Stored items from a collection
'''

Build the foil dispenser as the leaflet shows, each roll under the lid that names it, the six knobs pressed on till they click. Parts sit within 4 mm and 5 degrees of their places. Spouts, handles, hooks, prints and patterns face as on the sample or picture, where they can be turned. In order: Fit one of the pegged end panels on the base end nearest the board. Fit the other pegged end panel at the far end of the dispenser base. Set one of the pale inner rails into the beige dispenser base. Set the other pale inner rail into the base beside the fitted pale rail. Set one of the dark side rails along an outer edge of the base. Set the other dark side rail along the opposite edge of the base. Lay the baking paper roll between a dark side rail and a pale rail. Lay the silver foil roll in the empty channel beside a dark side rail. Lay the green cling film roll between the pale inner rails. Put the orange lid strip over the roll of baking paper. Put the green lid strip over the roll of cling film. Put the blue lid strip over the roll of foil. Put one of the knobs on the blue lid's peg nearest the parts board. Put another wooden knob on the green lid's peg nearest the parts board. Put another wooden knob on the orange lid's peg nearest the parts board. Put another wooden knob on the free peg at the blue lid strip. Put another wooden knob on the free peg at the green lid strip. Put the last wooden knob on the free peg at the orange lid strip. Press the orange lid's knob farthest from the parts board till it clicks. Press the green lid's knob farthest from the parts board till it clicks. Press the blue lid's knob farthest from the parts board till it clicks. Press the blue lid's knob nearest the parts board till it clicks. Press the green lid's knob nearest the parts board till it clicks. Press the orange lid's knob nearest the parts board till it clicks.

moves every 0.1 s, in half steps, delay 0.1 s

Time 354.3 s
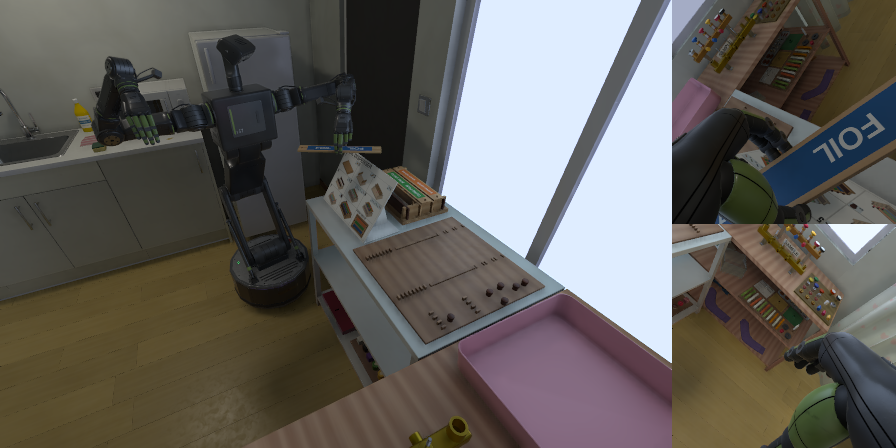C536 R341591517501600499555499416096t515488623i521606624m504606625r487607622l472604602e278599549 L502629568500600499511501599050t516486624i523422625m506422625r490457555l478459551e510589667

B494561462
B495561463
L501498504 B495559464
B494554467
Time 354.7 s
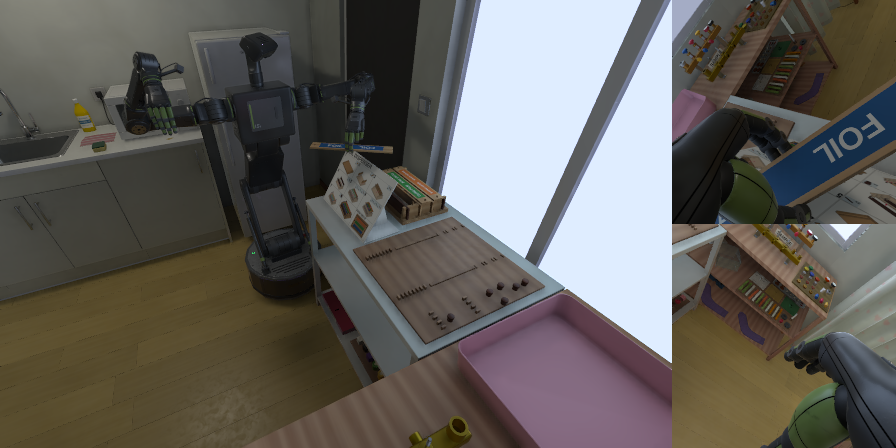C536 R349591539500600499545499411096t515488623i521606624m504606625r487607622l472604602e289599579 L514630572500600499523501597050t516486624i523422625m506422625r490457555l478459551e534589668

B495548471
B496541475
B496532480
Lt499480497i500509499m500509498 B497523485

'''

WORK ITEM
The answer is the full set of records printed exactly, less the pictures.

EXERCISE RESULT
Build the foil dispenser as the leaflet shows, each roll under the lid that names it, the six knobs pressed on till they click. Parts sit within 4 mm and 5 degrees of their places. Spouts, handles, hooks, prints and patterns face as on the sample or picture, where they can be turned. In order: Fit one of the pegged end panels on the base end nearest the board. Fit the other pegged end panel at the far end of the dispenser base. Set one of the pale inner rails into the beige dispenser base. Set the other pale inner rail into the base beside the fitted pale rail. Set one of the dark side rails along an outer edge of the base. Set the other dark side rail along the opposite edge of the base. Lay the baking paper roll between a dark side rail and a pale rail. Lay the silver foil roll in the empty channel beside a dark side rail. Lay the green cling film roll between the pale inner rails. Put the orange lid strip over the roll of baking paper. Put the green lid strip over the roll of cling film. Put the blue lid strip over the roll of foil. Put one of the knobs on the blue lid's peg nearest the parts board. Put another wooden knob on the green lid's peg nearest the parts board. Put another wooden knob on the orange lid's peg nearest the parts board. Put another wooden knob on the free peg at the blue lid strip. Put another wooden knob on the free peg at the green lid strip. Put the last wooden knob on the free peg at the orange lid strip. Press the orange lid's knob farthest from the parts board till it clicks. Press the green lid's knob farthest from the parts board till it clicks. Press the blue lid's knob farthest from the parts board till it clicks. Press the blue lid's knob nearest the parts board till it clicks. Press the green lid's knob nearest the parts board till it clicks. Press the orange lid's knob nearest the parts board till it clicks.

moves every 0.1 s, in half steps, delay 0.1 s

Time 354.3 s
C536 R341591517501600499555499416096t515488623i521606624m504606625r487607622l472604602e278599549 L502629568500600499511501599050t516486624i523422625m506422625r490457555l478459551e510589667

B494561462
B495561463
L501498504 B495559464
B494554467
Time 354.7 s
C536 R349591539500600499545499411096t515488623i521606624m504606625r487607622l472604602e289599579 L514630572500600499523501597050t516486624i523422625m506422625r490457555l478459551e534589668

B495548471
B496541475
B496532480
Lt499480497i500509499m500509498 B497523485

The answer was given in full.